Civil Society Organisations (CSOs) have been charged to be accountable and transparent, through regular audit of their accounts and self-regulation, when playing advocacy roles in the health sector.
They were urged to be keen on generating data and using such to advocate to government for better accountability that will strengthen the primary health system.
This was the highpoint of the study tour of the Senior Executive Course participants of the National Institute for Policy and Strategic Studies, (NIPSS) in Niger State.
They were in the state throughout last week to study its health sector, especially the Primary Health System.
The visit is coordinated by NIPSS in collaboration with the Development Research and Project Centre (DRPC) through PACFAH@Scale.
To round off the tour, DRPC organised an interactive session between the NIPSS delegation and CSOs monitoring funding and government interventions in Niger State’s health sector.
Oladimeji Solomon, the programme officer for Sustainable Health Promotion and Development, explained how his organisation does budget tracking especially in the area of Nutrition.
He also said his organisation centred its advocacy on charging the state assembly to release funds for health promptly.
Majority of the questions the NIPSS delegation asked the CSOs centred on self-regulation. They asked the CSOs to give accounts of how they fund their programmes as well as regulate and sanction erring members.
There was a slight drama when a NIPSS delegate said CSOs present themselves as beggars by often depending on foreign grants.
The comment was countered by Stephen Adeoye, the Co-chair primary health care advocacy team (NGO).
“We leverage on our expertise that is how we partner with international CSOs. Everything is not money and there are things we decipher when we track and monitor programmes in the health system,” Mr Adeoye said.
“Please, CSOs are not beggars. We have left that level.”
Mr Adeoye also explained how CSOs in Niger regulate their activities especially with regard to public health.
“We now synergise our effort. Before, we don’t have a board but now we do. Every quarter, we come back to report to the umbrella body. We try to synergise to avoid duplications. We now have personal audits of the CSOs working in Niger.
“The CSOs report back to the health platform, every quarter you report to the umbrella body on what you are doing.”

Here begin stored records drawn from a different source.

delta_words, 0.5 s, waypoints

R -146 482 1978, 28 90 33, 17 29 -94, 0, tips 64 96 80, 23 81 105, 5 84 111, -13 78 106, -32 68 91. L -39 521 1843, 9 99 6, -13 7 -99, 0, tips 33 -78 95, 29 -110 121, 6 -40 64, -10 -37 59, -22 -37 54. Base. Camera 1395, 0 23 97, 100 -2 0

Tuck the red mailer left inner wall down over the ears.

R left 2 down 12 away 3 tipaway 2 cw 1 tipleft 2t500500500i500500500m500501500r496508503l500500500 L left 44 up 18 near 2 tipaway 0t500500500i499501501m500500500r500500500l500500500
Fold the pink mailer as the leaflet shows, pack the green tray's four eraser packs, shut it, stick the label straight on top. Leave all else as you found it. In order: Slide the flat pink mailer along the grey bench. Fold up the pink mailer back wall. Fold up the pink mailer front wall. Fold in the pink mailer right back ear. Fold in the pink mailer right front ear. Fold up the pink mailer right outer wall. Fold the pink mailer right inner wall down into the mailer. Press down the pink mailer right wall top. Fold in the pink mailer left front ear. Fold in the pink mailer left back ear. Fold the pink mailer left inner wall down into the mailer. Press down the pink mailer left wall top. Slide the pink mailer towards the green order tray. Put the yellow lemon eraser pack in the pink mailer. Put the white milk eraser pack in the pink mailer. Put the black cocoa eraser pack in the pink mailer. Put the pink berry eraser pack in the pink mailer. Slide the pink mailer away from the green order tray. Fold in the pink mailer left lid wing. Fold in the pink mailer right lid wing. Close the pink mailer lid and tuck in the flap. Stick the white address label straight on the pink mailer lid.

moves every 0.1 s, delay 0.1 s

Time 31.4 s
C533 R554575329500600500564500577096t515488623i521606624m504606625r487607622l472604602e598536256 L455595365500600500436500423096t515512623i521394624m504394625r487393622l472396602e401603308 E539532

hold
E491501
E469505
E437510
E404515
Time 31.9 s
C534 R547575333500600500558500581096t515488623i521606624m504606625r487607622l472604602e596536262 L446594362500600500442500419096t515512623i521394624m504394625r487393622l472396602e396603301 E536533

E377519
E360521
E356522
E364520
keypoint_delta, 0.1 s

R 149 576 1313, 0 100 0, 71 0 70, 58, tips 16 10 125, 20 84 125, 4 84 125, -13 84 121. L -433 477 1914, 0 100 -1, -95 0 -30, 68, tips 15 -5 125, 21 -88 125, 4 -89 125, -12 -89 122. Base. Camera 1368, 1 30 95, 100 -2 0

He said the government now respects “us because they know what we are doing in terms of monitoring health delivery systems in Niger. So far, so good we did need assessment. We went to PHCs and asked them what are your challenges? Most of them said its capacity and facility.”
The NIPSS team lead, Nasirudeen Usman, urged the CSOs to maintain a transparent track record so that they can effectively monitor government activities in the public health system.
“The way forward is for us to put our house in order and be disciplined,” Mr Adeoye told PREMIUM TIMES after the interactive session.
“Development partners are wiser now. They tell you what they want you to do, if you do it well they will come and do screening and maybe increase your grants but if you are not able to do it, they will push you aside.
Mr Adeoye explained how CSOs in Niger sanction erring members.
“If a CSO is found wanting, we call them to the umbrella body. We don’t just sanction them, we call them to defend themselves and if they are found wanting they are suspended or blacklisted depending on the degree of the offence.”
The NIPSS delegation is currently in Lagos for a continuation of their study tour.